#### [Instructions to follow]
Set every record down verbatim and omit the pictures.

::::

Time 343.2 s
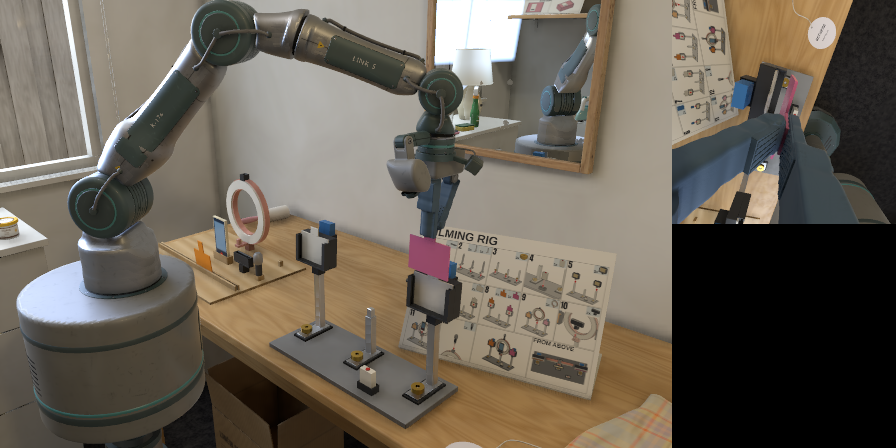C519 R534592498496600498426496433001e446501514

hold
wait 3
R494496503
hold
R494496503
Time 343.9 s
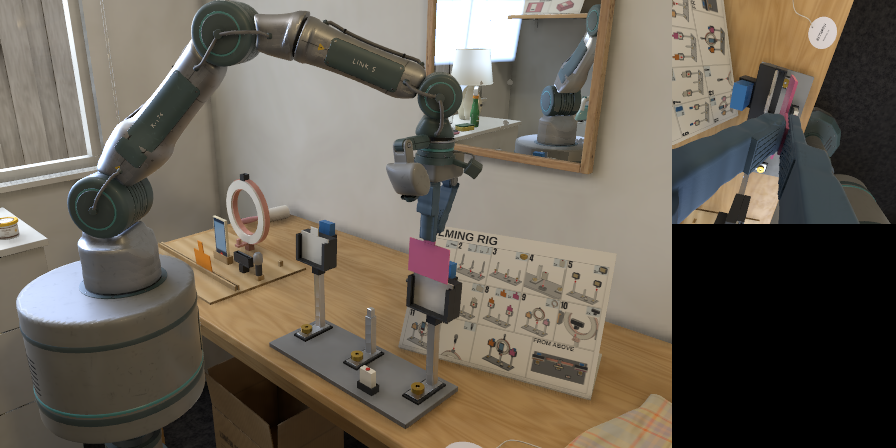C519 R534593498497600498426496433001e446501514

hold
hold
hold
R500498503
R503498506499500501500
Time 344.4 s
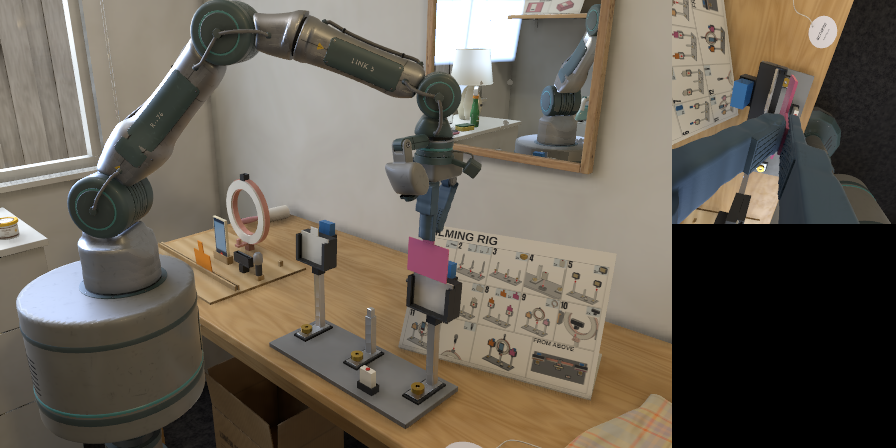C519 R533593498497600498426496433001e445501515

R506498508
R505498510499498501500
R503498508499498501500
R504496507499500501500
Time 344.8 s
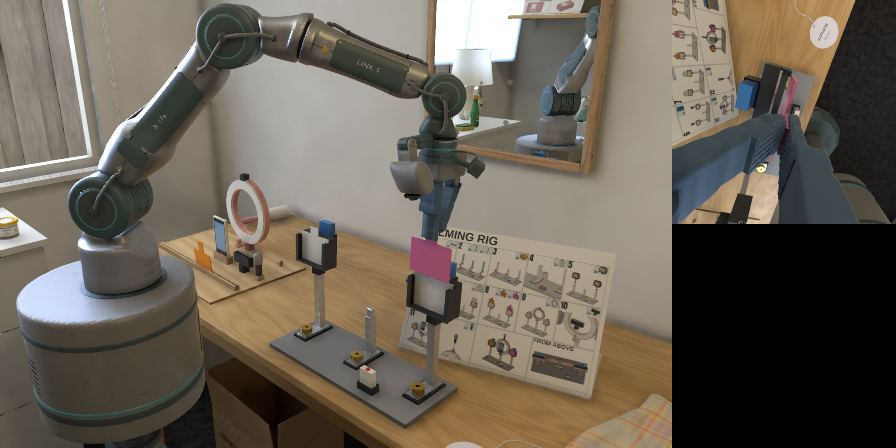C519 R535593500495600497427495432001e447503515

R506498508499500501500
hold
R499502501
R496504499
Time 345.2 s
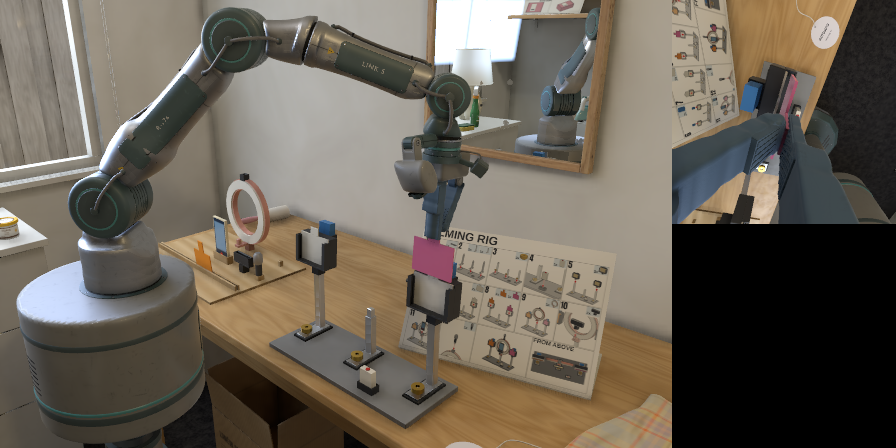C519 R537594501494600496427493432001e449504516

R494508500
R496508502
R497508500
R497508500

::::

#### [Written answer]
Time 343.2 s
C519 R534592498496600498426496433001e446501514

hold
wait 3
R494496503
hold
R494496503
Time 343.9 s
C519 R534593498497600498426496433001e446501514

hold
hold
hold
R500498503
R503498506499500501500
Time 344.4 s
C519 R533593498497600498426496433001e445501515

R506498508
R505498510499498501500
R503498508499498501500
R504496507499500501500
Time 344.8 s
C519 R535593500495600497427495432001e447503515

R506498508499500501500
hold
R499502501
R496504499
Time 345.2 s
C519 R537594501494600496427493432001e449504516

R494508500
R496508502
R497508500
R497508500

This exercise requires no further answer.